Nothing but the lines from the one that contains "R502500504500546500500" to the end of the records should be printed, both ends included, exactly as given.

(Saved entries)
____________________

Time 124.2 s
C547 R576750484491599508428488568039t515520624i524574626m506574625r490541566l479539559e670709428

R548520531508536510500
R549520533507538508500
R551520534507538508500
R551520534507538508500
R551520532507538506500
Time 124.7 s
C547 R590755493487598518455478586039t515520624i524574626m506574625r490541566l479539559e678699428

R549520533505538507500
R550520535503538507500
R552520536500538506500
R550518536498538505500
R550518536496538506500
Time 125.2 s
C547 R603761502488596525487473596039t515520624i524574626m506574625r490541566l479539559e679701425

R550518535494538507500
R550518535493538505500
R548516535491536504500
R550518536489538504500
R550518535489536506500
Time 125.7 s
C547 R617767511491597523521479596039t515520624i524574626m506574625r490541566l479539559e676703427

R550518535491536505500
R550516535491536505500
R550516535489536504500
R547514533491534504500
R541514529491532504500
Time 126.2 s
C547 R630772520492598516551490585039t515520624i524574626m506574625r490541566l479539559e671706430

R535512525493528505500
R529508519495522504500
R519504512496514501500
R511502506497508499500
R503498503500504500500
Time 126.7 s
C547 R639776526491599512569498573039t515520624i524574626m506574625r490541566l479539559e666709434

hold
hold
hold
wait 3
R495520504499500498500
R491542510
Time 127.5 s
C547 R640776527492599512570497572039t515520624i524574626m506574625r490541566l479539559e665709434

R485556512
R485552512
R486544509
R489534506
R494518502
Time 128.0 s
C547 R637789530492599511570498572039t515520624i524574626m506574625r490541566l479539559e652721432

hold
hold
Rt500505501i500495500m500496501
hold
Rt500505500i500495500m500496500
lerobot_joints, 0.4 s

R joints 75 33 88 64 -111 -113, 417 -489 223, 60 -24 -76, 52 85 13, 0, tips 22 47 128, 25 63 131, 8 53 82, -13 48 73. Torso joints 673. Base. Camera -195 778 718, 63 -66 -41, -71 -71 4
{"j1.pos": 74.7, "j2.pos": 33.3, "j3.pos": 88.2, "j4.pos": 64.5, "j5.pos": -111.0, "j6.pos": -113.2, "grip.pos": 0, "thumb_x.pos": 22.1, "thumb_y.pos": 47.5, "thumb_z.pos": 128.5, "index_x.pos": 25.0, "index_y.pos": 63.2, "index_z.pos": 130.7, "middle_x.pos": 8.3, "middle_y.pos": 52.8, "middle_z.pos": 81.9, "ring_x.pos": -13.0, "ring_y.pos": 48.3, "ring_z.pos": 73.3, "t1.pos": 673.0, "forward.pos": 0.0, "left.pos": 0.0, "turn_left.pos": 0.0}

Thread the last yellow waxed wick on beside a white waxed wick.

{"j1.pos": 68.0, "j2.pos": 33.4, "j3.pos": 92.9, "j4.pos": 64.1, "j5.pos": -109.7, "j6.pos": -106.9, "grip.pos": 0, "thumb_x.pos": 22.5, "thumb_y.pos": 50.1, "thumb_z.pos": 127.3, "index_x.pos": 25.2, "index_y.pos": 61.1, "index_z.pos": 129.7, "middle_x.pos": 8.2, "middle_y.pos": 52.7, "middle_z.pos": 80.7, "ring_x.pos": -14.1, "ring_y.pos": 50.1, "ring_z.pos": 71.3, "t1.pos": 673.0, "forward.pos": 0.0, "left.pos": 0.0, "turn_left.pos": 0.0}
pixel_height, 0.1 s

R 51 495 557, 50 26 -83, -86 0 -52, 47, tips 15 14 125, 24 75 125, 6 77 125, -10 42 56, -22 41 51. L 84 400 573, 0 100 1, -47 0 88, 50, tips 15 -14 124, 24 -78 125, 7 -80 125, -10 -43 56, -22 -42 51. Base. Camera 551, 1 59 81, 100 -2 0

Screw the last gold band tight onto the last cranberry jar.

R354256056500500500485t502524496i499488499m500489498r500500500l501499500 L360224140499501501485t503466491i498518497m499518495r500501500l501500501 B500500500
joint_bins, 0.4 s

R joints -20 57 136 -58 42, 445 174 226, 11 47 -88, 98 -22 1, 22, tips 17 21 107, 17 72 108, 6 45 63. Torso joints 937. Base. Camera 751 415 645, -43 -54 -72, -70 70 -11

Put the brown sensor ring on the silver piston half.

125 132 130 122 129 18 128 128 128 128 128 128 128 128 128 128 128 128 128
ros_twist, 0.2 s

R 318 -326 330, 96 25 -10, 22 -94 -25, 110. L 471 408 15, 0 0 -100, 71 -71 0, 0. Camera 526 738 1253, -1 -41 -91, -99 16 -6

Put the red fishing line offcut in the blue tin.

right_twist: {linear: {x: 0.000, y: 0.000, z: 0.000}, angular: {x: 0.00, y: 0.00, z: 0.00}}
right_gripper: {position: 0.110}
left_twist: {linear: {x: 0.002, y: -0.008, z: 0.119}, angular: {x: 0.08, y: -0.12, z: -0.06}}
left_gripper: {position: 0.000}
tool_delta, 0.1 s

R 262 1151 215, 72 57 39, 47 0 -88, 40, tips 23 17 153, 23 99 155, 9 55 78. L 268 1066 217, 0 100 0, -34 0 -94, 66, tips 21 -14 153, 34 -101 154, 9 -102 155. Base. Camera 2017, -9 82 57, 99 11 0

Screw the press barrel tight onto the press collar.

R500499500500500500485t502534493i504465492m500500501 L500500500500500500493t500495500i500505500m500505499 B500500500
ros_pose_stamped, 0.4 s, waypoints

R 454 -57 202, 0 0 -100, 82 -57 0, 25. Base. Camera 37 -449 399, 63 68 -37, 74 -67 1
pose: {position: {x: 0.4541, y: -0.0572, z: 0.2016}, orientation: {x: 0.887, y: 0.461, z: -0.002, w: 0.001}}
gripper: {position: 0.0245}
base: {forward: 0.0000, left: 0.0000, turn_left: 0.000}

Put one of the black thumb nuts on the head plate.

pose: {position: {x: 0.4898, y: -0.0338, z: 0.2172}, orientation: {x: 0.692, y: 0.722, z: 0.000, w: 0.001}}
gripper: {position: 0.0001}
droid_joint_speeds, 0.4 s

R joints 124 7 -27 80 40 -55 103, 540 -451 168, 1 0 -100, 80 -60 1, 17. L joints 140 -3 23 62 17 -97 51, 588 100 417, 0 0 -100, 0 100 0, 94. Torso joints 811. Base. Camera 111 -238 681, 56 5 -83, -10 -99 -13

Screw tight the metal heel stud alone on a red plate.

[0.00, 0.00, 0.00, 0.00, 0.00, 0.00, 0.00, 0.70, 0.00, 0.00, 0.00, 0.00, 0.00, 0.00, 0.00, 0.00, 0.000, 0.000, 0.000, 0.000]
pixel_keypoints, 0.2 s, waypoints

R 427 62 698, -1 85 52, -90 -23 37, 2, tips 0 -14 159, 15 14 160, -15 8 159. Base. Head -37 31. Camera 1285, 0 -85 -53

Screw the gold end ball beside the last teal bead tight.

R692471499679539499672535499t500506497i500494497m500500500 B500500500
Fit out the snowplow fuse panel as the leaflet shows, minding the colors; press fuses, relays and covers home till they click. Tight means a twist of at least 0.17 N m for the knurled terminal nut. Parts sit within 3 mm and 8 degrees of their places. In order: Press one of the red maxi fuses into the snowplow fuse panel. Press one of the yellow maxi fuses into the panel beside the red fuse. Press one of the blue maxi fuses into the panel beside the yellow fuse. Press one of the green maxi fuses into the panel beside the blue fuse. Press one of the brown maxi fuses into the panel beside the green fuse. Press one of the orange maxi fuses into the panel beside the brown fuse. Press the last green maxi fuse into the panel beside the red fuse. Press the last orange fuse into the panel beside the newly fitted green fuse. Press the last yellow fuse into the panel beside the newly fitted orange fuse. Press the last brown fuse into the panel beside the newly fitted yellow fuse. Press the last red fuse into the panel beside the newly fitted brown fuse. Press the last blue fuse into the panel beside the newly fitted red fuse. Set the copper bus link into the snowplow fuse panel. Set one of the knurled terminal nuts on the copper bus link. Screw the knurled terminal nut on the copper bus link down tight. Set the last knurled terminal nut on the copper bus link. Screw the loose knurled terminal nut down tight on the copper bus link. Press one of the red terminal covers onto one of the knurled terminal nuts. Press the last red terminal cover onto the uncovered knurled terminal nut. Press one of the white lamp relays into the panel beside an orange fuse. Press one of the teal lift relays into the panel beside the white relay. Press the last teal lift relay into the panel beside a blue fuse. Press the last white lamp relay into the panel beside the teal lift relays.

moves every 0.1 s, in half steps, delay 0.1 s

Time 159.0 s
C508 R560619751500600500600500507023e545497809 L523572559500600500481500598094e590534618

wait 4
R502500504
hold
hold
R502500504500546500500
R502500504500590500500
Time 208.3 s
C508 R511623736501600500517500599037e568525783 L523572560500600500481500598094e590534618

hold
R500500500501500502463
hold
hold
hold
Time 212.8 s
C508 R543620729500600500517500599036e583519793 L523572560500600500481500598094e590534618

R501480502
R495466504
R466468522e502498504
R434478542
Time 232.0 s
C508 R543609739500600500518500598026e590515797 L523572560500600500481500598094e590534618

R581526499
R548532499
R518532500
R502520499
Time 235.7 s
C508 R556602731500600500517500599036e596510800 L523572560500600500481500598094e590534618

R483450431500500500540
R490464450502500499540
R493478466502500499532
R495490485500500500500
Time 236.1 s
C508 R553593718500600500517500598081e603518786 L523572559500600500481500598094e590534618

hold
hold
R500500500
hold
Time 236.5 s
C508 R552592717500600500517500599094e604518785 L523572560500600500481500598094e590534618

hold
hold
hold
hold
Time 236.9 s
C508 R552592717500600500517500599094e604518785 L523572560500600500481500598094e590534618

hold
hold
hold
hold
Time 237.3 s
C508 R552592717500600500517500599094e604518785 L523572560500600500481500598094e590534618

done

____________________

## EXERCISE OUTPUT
R502500504500546500500
R502500504500590500500
Time 208.3 s
C508 R511623736501600500517500599037e568525783 L523572560500600500481500598094e590534618

hold
R500500500501500502463
hold
hold
hold
Time 212.8 s
C508 R543620729500600500517500599036e583519793 L523572560500600500481500598094e590534618

R501480502
R495466504
R466468522e502498504
R434478542
Time 232.0 s
C508 R543609739500600500518500598026e590515797 L523572560500600500481500598094e590534618

R581526499
R548532499
R518532500
R502520499
Time 235.7 s
C508 R556602731500600500517500599036e596510800 L523572560500600500481500598094e590534618

R483450431500500500540
R490464450502500499540
R493478466502500499532
R495490485500500500500
Time 236.1 s
C508 R553593718500600500517500598081e603518786 L523572559500600500481500598094e590534618

hold
hold
R500500500
hold
Time 236.5 s
C508 R552592717500600500517500599094e604518785 L523572560500600500481500598094e590534618

hold
hold
hold
hold
Time 236.9 s
C508 R552592717500600500517500599094e604518785 L523572560500600500481500598094e590534618

hold
hold
hold
hold
Time 237.3 s
C508 R552592717500600500517500599094e604518785 L523572560500600500481500598094e590534618

done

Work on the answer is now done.